Nucleic Acids Research, Vol 26, Issue 3 810-815, Copyright © 1998 by Oxford University Press
P Vaughan and TV McCarthy
A novel process is presented for the detection of known mutations and
polymorphisms in DNA. This process, termed glycosylase mediated
polymorphism detection (GMPD) involves amplification of the target DNA
using three normal dNTPs and a fourth modified dNTP, whose base is a
substrate for a specific DNA-glycosylase once incorporated into the DNA.

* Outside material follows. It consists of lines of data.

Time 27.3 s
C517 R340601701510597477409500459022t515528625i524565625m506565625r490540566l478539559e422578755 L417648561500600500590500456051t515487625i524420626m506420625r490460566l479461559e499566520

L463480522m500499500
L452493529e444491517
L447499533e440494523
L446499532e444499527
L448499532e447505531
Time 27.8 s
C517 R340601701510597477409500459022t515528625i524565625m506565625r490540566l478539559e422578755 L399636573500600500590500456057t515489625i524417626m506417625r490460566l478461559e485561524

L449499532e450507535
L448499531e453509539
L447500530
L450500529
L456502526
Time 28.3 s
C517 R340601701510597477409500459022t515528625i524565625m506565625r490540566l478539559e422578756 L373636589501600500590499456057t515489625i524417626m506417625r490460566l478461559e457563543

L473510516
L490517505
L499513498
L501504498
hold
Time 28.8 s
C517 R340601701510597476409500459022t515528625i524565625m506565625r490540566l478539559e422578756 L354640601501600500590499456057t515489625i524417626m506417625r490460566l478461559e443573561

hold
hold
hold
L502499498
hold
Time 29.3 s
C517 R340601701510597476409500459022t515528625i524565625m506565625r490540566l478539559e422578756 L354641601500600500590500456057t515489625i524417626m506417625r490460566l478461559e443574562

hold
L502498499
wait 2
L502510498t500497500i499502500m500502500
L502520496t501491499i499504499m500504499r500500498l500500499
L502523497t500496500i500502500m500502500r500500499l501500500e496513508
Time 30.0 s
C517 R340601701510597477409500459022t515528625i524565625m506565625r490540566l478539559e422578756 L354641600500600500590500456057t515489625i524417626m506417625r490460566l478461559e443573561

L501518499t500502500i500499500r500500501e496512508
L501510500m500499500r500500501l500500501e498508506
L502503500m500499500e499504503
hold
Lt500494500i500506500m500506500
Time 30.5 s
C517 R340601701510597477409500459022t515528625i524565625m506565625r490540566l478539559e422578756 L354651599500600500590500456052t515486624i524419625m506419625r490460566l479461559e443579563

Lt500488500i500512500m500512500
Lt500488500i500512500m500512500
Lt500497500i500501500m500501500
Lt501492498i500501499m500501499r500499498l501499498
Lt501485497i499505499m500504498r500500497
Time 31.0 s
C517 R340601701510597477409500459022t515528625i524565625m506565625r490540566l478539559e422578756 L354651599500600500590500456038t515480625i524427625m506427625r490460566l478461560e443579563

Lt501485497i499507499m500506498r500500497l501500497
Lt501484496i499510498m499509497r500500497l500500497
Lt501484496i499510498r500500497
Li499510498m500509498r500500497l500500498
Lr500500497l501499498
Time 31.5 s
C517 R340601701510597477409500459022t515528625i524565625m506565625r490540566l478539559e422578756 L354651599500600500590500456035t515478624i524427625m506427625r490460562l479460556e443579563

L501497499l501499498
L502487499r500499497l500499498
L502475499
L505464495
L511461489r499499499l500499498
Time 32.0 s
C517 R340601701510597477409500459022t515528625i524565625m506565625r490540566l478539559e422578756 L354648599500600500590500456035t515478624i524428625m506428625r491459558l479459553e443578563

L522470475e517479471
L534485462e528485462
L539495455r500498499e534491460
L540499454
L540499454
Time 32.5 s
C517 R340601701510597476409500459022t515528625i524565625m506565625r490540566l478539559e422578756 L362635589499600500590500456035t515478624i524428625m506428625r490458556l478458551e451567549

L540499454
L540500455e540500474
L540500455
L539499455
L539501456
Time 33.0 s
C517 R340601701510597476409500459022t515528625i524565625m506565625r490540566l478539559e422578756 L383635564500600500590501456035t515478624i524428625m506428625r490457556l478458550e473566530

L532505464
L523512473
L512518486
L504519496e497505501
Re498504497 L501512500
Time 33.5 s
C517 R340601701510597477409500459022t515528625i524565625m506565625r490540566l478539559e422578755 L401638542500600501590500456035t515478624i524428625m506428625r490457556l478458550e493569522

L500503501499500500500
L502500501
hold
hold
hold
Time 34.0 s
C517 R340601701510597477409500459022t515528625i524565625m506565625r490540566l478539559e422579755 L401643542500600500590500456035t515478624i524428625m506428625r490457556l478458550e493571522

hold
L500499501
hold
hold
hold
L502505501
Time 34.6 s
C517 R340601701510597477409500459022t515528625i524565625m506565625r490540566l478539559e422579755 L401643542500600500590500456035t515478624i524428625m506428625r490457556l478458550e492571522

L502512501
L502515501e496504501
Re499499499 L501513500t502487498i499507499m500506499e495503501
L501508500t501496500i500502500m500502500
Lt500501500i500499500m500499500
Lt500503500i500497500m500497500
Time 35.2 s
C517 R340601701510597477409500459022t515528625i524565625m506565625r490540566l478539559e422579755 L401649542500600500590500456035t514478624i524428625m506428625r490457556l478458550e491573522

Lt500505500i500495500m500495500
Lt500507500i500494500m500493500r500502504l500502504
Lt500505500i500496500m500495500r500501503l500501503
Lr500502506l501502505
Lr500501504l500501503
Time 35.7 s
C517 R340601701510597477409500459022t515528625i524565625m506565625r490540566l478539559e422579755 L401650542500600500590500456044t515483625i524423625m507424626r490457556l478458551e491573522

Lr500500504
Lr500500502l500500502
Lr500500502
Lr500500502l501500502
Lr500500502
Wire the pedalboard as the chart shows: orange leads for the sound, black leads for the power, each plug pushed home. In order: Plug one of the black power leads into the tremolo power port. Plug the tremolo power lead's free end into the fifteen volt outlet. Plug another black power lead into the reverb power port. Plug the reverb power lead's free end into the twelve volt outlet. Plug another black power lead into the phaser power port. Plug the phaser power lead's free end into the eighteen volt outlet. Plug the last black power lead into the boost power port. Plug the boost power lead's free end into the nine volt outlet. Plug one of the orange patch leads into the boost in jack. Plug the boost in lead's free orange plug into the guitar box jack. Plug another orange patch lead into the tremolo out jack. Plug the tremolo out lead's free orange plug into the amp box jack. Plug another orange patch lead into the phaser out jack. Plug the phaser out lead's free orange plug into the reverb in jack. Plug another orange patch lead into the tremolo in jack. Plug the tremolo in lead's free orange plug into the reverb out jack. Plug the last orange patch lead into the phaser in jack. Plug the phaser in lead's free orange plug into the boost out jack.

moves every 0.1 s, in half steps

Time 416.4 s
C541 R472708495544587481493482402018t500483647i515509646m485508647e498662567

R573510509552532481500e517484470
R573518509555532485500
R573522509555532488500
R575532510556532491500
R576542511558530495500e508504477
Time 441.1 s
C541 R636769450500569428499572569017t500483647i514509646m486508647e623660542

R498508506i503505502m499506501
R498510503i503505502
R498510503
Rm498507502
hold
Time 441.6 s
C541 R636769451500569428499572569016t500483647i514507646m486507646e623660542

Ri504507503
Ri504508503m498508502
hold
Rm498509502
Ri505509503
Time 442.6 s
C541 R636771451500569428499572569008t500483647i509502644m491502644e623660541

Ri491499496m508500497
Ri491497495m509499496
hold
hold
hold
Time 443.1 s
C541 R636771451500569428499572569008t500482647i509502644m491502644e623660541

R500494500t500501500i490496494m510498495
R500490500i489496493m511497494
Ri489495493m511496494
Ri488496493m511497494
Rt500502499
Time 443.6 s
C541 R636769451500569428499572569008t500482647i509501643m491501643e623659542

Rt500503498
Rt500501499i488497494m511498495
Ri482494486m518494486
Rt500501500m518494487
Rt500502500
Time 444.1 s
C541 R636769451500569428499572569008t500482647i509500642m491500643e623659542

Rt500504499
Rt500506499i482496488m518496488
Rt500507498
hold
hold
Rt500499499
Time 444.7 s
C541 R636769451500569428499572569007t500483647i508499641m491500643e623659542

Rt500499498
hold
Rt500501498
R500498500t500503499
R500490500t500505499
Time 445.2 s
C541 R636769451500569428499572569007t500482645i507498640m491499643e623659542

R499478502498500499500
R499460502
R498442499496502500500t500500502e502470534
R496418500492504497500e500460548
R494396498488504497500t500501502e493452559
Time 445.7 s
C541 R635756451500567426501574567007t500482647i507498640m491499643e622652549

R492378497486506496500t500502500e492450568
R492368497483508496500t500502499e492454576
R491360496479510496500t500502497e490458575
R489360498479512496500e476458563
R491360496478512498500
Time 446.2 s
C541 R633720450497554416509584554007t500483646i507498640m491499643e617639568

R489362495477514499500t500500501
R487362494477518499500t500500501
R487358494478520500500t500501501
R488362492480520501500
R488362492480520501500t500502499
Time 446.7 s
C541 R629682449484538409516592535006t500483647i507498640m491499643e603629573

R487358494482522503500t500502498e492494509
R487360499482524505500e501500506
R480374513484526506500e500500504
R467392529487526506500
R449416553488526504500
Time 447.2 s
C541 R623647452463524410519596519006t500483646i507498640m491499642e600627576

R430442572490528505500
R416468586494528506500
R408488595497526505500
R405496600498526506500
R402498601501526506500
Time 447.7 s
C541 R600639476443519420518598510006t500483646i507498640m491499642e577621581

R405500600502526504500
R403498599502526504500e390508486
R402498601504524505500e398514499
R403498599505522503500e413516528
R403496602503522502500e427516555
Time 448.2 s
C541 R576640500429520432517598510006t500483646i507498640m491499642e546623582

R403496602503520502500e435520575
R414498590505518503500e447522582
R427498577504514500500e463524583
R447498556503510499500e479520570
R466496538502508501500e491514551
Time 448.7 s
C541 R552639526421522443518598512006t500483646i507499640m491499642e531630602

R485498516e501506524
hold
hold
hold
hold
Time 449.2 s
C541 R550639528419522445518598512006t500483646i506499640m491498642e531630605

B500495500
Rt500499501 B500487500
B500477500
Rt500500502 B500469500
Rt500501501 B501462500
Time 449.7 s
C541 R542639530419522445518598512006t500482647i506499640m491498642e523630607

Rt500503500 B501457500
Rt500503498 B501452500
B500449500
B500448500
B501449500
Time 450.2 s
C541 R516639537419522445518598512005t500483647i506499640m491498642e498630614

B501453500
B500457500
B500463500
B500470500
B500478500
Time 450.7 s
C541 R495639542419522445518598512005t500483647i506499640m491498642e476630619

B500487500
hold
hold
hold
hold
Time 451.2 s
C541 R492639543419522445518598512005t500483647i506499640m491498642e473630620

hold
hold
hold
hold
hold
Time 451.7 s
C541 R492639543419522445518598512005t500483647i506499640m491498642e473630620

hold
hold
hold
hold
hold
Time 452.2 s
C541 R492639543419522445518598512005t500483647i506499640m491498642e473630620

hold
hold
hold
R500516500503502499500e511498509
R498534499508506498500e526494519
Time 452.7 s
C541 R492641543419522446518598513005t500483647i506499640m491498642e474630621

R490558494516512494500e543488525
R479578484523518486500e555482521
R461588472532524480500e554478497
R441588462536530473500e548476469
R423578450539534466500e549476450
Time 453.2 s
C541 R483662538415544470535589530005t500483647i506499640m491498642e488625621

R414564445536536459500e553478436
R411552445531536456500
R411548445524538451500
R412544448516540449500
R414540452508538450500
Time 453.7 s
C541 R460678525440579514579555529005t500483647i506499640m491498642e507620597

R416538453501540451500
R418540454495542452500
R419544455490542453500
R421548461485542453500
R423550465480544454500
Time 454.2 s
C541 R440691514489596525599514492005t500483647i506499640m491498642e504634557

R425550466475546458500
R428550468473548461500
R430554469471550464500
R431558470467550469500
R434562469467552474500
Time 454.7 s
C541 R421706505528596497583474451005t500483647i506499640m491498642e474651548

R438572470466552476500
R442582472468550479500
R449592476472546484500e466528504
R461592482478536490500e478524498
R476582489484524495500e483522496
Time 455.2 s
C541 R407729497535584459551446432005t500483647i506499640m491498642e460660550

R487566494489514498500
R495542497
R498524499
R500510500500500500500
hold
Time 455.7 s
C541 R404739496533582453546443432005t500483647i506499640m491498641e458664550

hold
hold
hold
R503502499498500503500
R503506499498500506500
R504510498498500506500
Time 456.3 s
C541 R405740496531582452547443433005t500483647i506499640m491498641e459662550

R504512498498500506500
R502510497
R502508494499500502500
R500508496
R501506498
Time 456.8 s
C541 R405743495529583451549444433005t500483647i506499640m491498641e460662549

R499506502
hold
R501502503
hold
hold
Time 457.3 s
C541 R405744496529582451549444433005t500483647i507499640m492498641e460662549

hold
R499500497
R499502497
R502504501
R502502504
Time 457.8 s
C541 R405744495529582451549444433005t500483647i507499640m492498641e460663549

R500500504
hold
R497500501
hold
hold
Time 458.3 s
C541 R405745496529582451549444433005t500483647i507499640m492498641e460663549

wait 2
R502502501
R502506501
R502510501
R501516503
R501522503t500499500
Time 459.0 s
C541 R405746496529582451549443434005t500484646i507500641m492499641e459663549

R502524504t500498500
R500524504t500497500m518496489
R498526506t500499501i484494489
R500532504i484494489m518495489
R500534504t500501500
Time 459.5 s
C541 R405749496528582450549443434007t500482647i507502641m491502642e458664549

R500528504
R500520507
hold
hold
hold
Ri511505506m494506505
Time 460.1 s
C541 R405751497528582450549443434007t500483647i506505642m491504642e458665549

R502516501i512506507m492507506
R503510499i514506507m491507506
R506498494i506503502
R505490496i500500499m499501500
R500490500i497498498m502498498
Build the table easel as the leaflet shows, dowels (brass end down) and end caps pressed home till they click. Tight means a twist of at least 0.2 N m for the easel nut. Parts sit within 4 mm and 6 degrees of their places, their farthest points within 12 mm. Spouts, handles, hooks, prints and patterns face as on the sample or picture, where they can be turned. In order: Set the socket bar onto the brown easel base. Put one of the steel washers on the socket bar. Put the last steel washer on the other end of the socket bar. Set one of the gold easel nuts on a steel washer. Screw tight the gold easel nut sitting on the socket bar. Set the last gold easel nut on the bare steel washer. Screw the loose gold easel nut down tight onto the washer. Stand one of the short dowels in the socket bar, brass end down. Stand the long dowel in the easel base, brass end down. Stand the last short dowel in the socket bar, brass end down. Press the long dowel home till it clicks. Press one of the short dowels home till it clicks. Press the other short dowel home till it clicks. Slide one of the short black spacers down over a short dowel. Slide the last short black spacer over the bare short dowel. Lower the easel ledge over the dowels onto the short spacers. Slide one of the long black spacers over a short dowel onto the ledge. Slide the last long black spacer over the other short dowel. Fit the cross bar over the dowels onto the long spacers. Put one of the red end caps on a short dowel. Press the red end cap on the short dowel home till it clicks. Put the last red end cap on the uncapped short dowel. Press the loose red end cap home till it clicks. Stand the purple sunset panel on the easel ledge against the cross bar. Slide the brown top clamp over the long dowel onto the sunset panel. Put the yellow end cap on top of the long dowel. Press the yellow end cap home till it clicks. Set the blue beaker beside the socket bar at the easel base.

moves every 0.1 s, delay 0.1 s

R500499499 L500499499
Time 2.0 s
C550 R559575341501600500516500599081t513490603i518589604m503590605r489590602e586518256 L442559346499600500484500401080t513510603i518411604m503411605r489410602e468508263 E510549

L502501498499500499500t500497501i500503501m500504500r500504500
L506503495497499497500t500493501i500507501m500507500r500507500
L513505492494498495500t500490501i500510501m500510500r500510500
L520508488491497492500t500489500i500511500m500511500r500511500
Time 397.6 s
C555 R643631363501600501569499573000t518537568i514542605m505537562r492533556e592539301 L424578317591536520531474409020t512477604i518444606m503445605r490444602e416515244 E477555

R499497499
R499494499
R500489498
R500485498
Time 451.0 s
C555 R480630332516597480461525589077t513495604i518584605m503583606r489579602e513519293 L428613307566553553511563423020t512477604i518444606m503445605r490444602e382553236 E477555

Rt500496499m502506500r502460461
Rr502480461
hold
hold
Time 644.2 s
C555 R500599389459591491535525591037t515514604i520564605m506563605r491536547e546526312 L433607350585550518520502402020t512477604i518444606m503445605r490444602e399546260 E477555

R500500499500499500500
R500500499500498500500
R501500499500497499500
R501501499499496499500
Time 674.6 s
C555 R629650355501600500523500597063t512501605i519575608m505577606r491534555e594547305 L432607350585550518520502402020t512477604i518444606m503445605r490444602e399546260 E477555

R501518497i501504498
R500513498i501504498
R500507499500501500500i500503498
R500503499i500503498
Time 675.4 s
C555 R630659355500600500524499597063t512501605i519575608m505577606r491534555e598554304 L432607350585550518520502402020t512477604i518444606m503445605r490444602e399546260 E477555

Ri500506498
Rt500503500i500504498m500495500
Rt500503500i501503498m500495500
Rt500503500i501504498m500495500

The work described here utilises uracil DNA-glycosylase as the specific
glycosylase and dUTP as the modified dNTP. Primers are designed so that
during extension, the position of the first uracil incorporated into the
extended primers differs depending on whether a mutation is present or
absent. Subsequent glycosylase excision of the uracil residues followed by
cleavage of the apyrimidinic sites allows detection of the mutation in the
amplified fragment as a fragment length polymorphism. Variation in the
sizes of the fragment length polymorphisms generated, can be readily
achieved through the use of inosine bases in place of adenine bases in the
upper and/or lower primers. The GMPD process is also adaptable to solid
phase analysis. The use of the process for detection of mutations in the
RYR1 and CFTR genes is demonstrated. Overall, the simplicity, specificity,
versatility and flexibility of the GMPD process make it an attractive
candidate for both small and large scale application in mutation detection
and genome analysis.
ARTICLES
A novel process for mutation detection using uracil DNA-glycosylase
Department of Biochemistry and National Food Biotechnology Centre, University College, Cork, Ireland.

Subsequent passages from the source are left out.